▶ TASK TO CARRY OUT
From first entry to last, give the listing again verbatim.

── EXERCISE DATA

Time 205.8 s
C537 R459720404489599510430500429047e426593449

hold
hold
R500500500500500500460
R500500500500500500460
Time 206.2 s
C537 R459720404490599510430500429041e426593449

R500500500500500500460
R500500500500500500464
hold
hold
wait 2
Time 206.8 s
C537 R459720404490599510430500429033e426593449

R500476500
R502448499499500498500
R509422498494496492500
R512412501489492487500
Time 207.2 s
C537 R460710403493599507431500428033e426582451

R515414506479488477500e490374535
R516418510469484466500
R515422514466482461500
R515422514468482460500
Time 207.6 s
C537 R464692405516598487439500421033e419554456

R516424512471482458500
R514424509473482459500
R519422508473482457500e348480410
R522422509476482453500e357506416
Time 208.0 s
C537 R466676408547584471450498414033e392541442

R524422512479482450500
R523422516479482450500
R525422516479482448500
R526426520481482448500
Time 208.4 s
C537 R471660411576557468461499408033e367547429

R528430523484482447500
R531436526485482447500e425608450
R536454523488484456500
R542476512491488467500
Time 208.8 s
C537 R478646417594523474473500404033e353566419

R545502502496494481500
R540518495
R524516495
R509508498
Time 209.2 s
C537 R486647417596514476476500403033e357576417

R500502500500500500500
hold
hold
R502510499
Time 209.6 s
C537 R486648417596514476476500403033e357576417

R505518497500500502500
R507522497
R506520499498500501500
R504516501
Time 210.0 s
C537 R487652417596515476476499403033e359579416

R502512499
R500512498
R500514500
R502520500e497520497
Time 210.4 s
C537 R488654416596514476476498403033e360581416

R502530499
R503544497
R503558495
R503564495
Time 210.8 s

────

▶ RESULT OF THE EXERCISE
Time 205.8 s
C537 R459720404489599510430500429047e426593449

hold
hold
R500500500500500500460
R500500500500500500460
Time 206.2 s
C537 R459720404490599510430500429041e426593449

R500500500500500500460
R500500500500500500464
hold
hold
wait 2
Time 206.8 s
C537 R459720404490599510430500429033e426593449

R500476500
R502448499499500498500
R509422498494496492500
R512412501489492487500
Time 207.2 s
C537 R460710403493599507431500428033e426582451

R515414506479488477500e490374535
R516418510469484466500
R515422514466482461500
R515422514468482460500
Time 207.6 s
C537 R464692405516598487439500421033e419554456

R516424512471482458500
R514424509473482459500
R519422508473482457500e348480410
R522422509476482453500e357506416
Time 208.0 s
C537 R466676408547584471450498414033e392541442

R524422512479482450500
R523422516479482450500
R525422516479482448500
R526426520481482448500
Time 208.4 s
C537 R471660411576557468461499408033e367547429

R528430523484482447500
R531436526485482447500e425608450
R536454523488484456500
R542476512491488467500
Time 208.8 s
C537 R478646417594523474473500404033e353566419

R545502502496494481500
R540518495
R524516495
R509508498
Time 209.2 s
C537 R486647417596514476476500403033e357576417

R500502500500500500500
hold
hold
R502510499
Time 209.6 s
C537 R486648417596514476476500403033e357576417

R505518497500500502500
R507522497
R506520499498500501500
R504516501
Time 210.0 s
C537 R487652417596515476476499403033e359579416

R502512499
R500512498
R500514500
R502520500e497520497
Time 210.4 s
C537 R488654416596514476476498403033e360581416

R502530499
R503544497
R503558495
R503564495
Time 210.8 s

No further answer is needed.